Я не растерялась и мгновенно села на пол. Он опешил.
— Что еще за фокусы. — Он поднял меня. Я поджала ноги.
Ребята не выдержали и фыркнули от смеха.
— Прекратите этот балаган, — твердо потребовал Щенников. — Я старший следователь и веду следствие как нахожу нужным.
Все заметно приуныли.
Когда этот отвратительный человек ушел, я долго смотрела на следователей, испытывая странное чувство жгучей жалости к ним. Один из них, худощавый паренек с ярко-синими глазами, вдруг сказал:
— Валентина Михайловна так на нас смотрит, как будто… как будто, — он запнулся. Щенников усмехнулся:
— Ну что же ты, договаривай… как будто ей нас жаль?
— Вот этому человеку здесь хорошо, у которого женщина стоит по двое-трое суток на опухших ногах, — сказала я, вздохнув.
— Ладно, ребята, на сегодня можете идти, хватит с вас, отпускаю домой.
Стажеры удалились, каждый кивнул мне на прощание.
В эту ночь Щенников говорил со мной долго и откровенно. Не знаю, что его побудило к этому.
— Я проклял день и час, когда пошел учиться в юридический, — говорил он. — Вот вы спросили меня, верю ли я сам в то, что заставляю вас подписывать. Я отвечу честно: «Нет, не верю». А в глазах у вас невысказанный вопрос: почему же я не иду тогда к начальству и не требую, чтобы вас отпустили домой? Да потому, что вы не одна такая у меня, я убеждаюсь все больше, что все наши подследственные невиновны. Буквально все. Тюрьма переполнена невиновными людьми, и эти ни в чем не повинные люди подписывают на себя чудовищные обвинения. Но вы не думайте, что в нашем НКВД собрались какие-то преступники, то же самое происходит во всех областях, краях и республиках… И виновником всего этого даже не Ежов. Не будет Ежова — будет Иванов, Сидоров или какой-нибудь Махарадзе. Виновен ОДИН человек — бесконечно жестокий, хитрый, жадный до власти. Это он сумел сделать так, что коммунист мучает и убивает коммуниста.

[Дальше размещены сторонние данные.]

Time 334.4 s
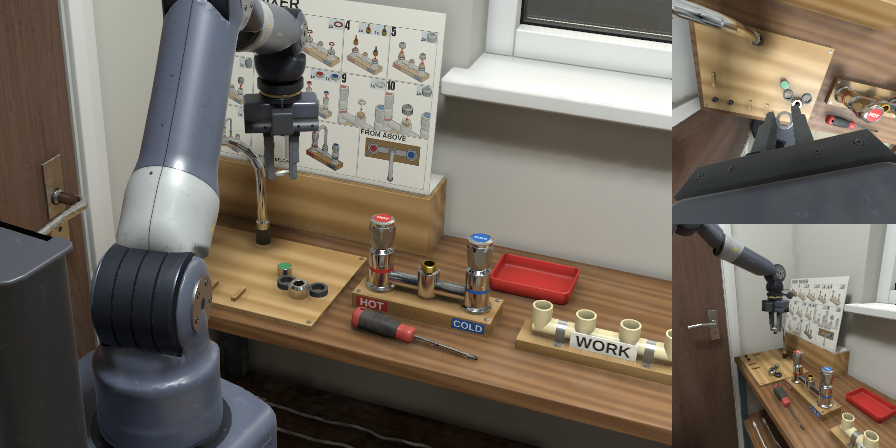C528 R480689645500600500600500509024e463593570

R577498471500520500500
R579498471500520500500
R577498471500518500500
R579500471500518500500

— И никак вам нельзя уйти? — робко спросила я.
— Никак. Только два пути: или через врачебную комиссию, но я здоров как бык, или сесть вместе с вами, но вам это ничем не поможет, а мне будет очень лихо, ох как лихо. Большинство наших в такой ситуации до лагеря не доживают. Может, я малодушен. Конечно, малодушен, мне не хватает решимости сесть за вас. Ведь у меня семья… Сын! Которого я очень люблю…
— Если я выживу, когда-нибудь я напишу обо всем этом, и ваш сын прочтет, — проговорила я.
Щенников так побледнел, что я за него испугалась.
— Не расстраивайтесь, я напишу честно, правдиво, и ваш сын всё поймет.
— Спасибо, — чуть иронически поблагодарил старший следователь и отправил меня в тюрьму, а сам пошел к жене и сыну.
В этот раз я попала в «черный ворон» старой конструкции.
— Не разговаривать! — сказал конвойный а захлопнул за мной дверь. Там находились мужчины, которые и обратились ко мне с одним и тем же вопросом:
— Кто с вами сидит в камере?
Каждый из них искал свою жену. Их жен со мной не оказалось, но была жена одного их сокамерника, председателя исполкома Михаила Каравая, — Ата Лихачева (Августина Капитоновна). Главное, что я узнала: с ними в камере сидит мой лучший друг Иосиф Кассиль. Я стала расспрашивать о Кассиле и узнала…
У него жестокий следователь, прямо зверь, так его избивал, что Иосиф не мог после допроса заходить в камеру — его вносили. Следователя его зовут… Александр Данилович Щенников. Кассиль сказал им, что больше не в силах терпеть избиений и завтра утром подпишет.